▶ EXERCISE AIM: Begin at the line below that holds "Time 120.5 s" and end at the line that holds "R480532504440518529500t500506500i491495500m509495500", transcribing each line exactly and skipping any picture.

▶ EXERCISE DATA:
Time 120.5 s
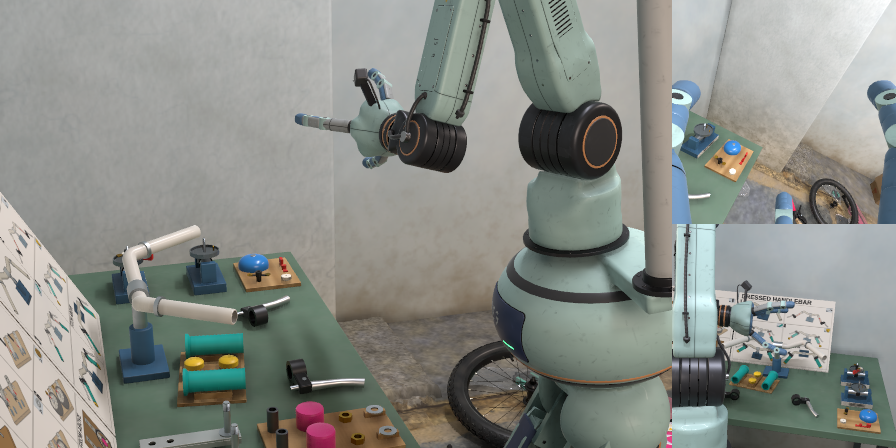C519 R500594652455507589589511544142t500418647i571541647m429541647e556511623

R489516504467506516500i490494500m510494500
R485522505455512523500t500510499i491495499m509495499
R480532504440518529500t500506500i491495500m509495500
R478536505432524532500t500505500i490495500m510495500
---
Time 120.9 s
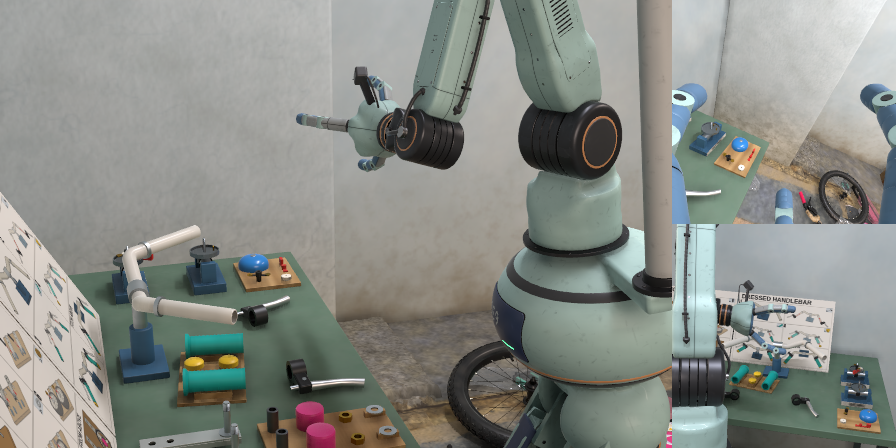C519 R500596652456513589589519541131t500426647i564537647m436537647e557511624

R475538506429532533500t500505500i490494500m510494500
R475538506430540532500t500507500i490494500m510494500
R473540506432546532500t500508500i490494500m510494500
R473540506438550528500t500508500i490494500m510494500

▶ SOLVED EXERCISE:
Time 120.5 s
C519 R500594652455507589589511544142t500418647i571541647m429541647e556511623

R489516504467506516500i490494500m510494500
R485522505455512523500t500510499i491495499m509495499
R480532504440518529500t500506500i491495500m509495500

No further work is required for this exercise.